Note: Because of the ephemeral nature of the experimental package, you may well get warnings printed in the console when using a function or class contained in the package for the first time.

In [25]:
# Create the Dataset from the CSV file

csv_dataset = tf.data.experimental.make_csv_dataset('data/balloon_dataset.csv',
                                                    batch_size=1,
                                                    label_name='Inflated')
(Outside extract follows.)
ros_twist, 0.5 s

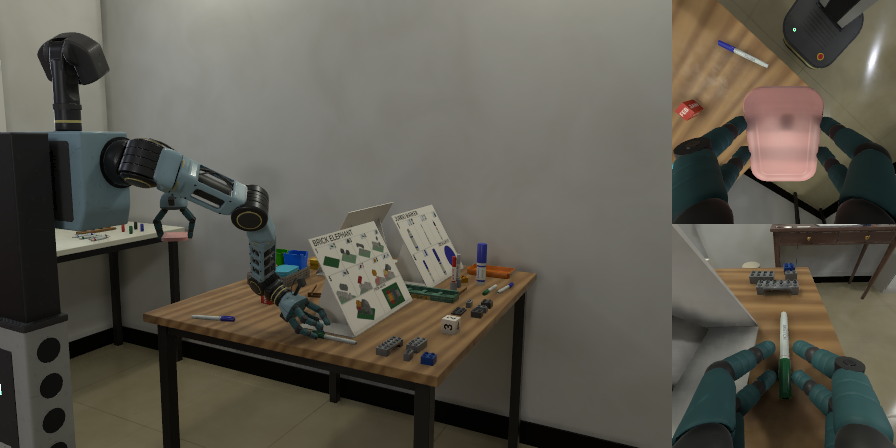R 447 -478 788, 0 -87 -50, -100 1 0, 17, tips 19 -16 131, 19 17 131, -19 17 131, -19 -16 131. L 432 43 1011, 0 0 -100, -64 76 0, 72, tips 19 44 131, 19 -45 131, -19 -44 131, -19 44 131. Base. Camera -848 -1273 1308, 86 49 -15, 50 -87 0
To check that we've loaded our Dataset correctly, let's print the element_spec:

In [26]:
# View the Dataset element_spec

csv_dataset.element_spec
Out[26]:
(OrderedDict([('Colour', TensorSpec(shape=(1,), dtype=tf.string, name=None)),
              ('Size', TensorSpec(shape=(1,), dtype=tf.string, name=None)),
              ('Act', TensorSpec(shape=(1,), dtype=tf.string, name=None)),
              ('Age', TensorSpec(shape=(1,), dtype=tf.string, name=None))]),
 TensorSpec(shape=(1,), dtype=tf.string, name=None))
In [37]:
# Iterate the Dataset

next(iter(csv_dataset))
Out[37]:
(OrderedDict([('Colour',
               <tf.Tensor: id=382, shape=(1,), dtype=string, numpy=array([b'PURPLE'], dtype=object)>),
              ('Size',
               <tf.Tensor: id=383, shape=(1,), dtype=string, numpy=array([b'LARGE'], dtype=object)>),
              ('Act',
               <tf.Tensor: id=380, shape=(1,), dtype=string, numpy=array([b'DIP'], dtype=object)>),
              ('Age',
               <tf.Tensor: id=381, shape=(1,), dtype=string, numpy=array([b'ADULT'], dtype=object)>)]),
 <tf.Tensor: id=384, shape=(1,), dtype=string, numpy=array([b'F'], dtype=object)>)

Note that in the above Dataset, the target column Inflated does not have a key, since it is uniquely accessible as the second element of the tuple, whereas the attributes which reside as a dictionary of Tensors in the first element retain their labels so we can distinguish them.